Internationally, the standard strip width is approximately 1 cm, referred to as a sub-cell. These sub-cells are connected in series internally. Therefore, the output current of an integrated solar cell is the current of each sub-cell, and the total output voltage is the series voltage of all sub-cells. In practical applications, the structure and area of the cell can be selected according to the required current and voltage to fabricate amorphous silicon solar cells.
The first layer is ordinary glass, which serves as the base for the battery.
The second layer is TCO, or transparent oxide conductive film.
On the one hand, light passes through it and is absorbed by the battery, so it needs high light transmittance; on the other hand, as an electrode of the battery, it needs to be conductive. TCO is generally fabricated with a textured surface, mainly to reduce reflected light and thus increase light absorption. Solar cells are formed by depositing these two layers as substrates.
The first layer of a solar cell is the P-layer, also known as the window layer; the second is the i-layer, the intrinsic layer of the solar cell, where photogenerated carriers are mainly generated; then comes the n-layer, which connects the i-electrode and the back electrode. Finally, there are the back electrode and the Al/Ag electrode.
Due to the numerous defects in a-Si (amorphous silicon), the pn junction of a-Si is unstable, and its photoconductivity is negligible under illumination, resulting in almost no effective charge collection. Therefore, the basic structure of a-Si solar cells is not a pn junction but a pin junction. Boron doping forms the P-region, phosphorus doping forms the n-region, and the i-region is the intrinsic layer, which is undoped or lightly doped (because undoped a-Si is weakly n-type). The heavily doped p and n regions form a built-in potential inside the cell to collect charge. Simultaneously, both can form ohmic contacts with the conductive electrodes to provide power to the external circuitry. The i-region is the photosensitive region, where photogenerated electrons and holes are the source of photovoltaic power. The goal is to maximize the absorption of incident light into the i-region and effectively convert it into electrical energy. Therefore, the i-region must both maximize the absorption of incident light and maximize the transport of photogenerated carriers to the external circuitry.

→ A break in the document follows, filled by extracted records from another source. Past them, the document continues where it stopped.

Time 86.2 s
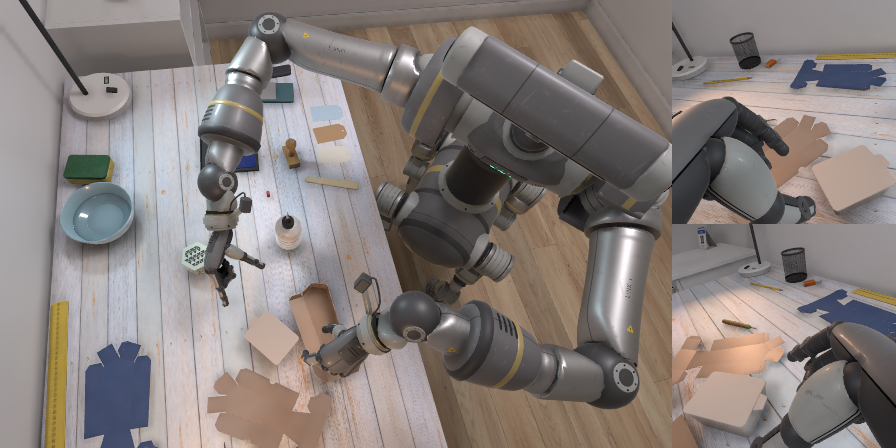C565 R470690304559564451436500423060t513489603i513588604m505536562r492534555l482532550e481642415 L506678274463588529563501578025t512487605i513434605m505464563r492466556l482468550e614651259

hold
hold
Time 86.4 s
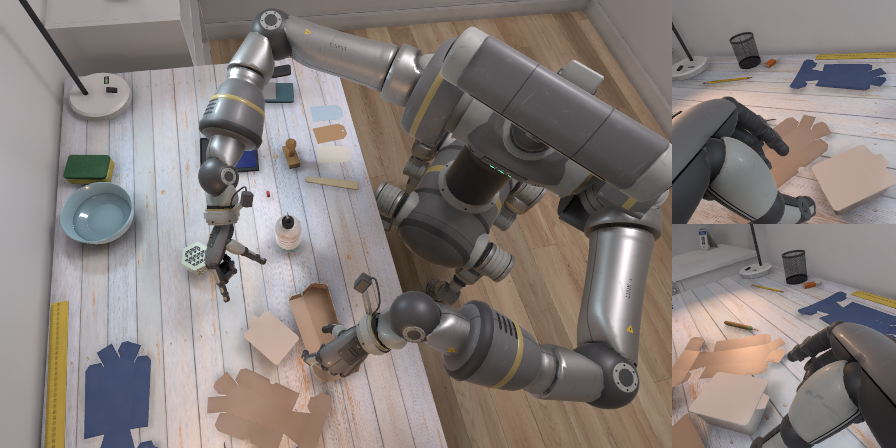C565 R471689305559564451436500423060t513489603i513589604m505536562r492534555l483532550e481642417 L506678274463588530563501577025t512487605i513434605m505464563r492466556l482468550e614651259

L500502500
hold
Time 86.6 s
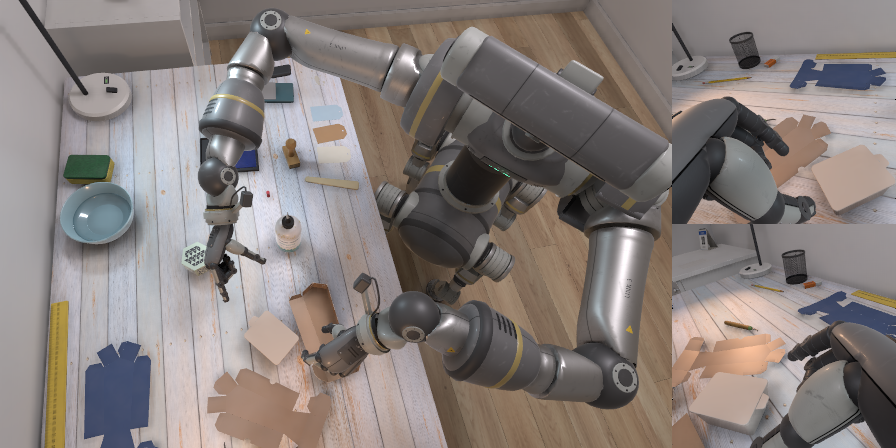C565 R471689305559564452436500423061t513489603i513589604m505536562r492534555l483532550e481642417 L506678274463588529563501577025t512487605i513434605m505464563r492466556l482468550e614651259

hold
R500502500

The long-range disorder of amorphous silicon structures disrupts the momentum conservation selection rule for electronic transitions in crystalline silicon, effectively transforming it from an indirect bandgap material into a direct bandgap material. It exhibits a very high absorption coefficient for photons; typically, a layer of a-Si with a thickness of around 0.5 μm can absorb almost all light in the sensitive spectral region. Therefore, the thickness of a-Si cells with pin structures is approximately 0.5 μm, while the thickness of the p and n layers, which constitute the dead light absorption region, is on the order of 10 nm.